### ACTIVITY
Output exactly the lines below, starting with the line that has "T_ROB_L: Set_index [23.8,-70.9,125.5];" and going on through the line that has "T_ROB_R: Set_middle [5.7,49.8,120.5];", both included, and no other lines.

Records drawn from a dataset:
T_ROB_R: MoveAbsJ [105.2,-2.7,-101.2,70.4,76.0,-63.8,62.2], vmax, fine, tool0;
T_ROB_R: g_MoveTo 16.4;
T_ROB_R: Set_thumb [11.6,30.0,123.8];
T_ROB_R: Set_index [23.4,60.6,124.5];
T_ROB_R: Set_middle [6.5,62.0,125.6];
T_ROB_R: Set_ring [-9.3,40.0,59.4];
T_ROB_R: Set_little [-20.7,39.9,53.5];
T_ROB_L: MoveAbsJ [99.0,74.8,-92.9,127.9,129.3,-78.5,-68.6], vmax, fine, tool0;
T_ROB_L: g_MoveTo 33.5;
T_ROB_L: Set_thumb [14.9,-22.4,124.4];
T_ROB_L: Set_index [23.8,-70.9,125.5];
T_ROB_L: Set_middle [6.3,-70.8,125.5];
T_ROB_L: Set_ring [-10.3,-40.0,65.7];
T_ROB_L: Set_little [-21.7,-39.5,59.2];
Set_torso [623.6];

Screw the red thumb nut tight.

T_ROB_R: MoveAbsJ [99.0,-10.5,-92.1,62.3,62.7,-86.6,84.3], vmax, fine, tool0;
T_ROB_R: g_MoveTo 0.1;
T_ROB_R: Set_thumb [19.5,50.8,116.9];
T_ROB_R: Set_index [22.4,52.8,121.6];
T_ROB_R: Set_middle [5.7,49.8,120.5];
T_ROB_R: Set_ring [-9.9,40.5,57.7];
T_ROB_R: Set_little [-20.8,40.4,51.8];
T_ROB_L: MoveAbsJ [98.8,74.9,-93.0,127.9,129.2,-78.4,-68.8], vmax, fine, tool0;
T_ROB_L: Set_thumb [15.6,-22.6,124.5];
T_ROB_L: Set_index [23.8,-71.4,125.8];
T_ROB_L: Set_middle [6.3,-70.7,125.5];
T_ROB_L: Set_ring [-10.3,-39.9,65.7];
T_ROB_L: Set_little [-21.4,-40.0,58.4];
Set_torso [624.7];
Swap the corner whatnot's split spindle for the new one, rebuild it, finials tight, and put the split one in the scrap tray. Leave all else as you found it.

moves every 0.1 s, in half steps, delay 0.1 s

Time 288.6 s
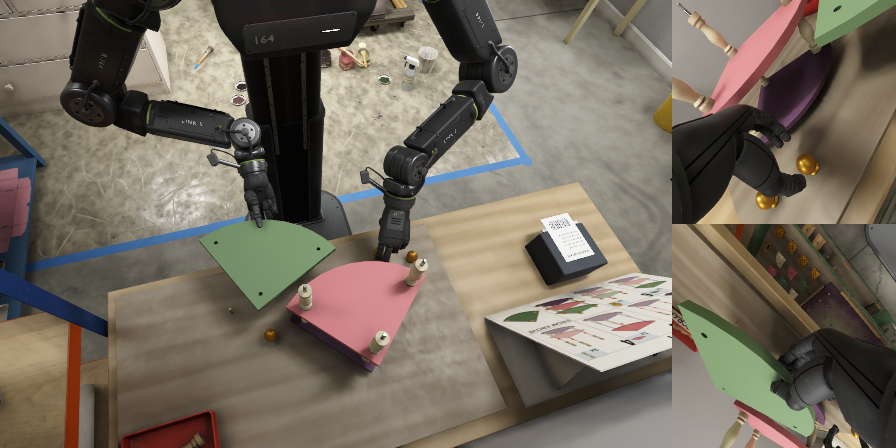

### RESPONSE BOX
T_ROB_L: Set_index [23.8,-70.9,125.5];
T_ROB_L: Set_middle [6.3,-70.8,125.5];
T_ROB_L: Set_ring [-10.3,-40.0,65.7];
T_ROB_L: Set_little [-21.7,-39.5,59.2];
Set_torso [623.6];

Screw the red thumb nut tight.

T_ROB_R: MoveAbsJ [99.0,-10.5,-92.1,62.3,62.7,-86.6,84.3], vmax, fine, tool0;
T_ROB_R: g_MoveTo 0.1;
T_ROB_R: Set_thumb [19.5,50.8,116.9];
T_ROB_R: Set_index [22.4,52.8,121.6];
T_ROB_R: Set_middle [5.7,49.8,120.5];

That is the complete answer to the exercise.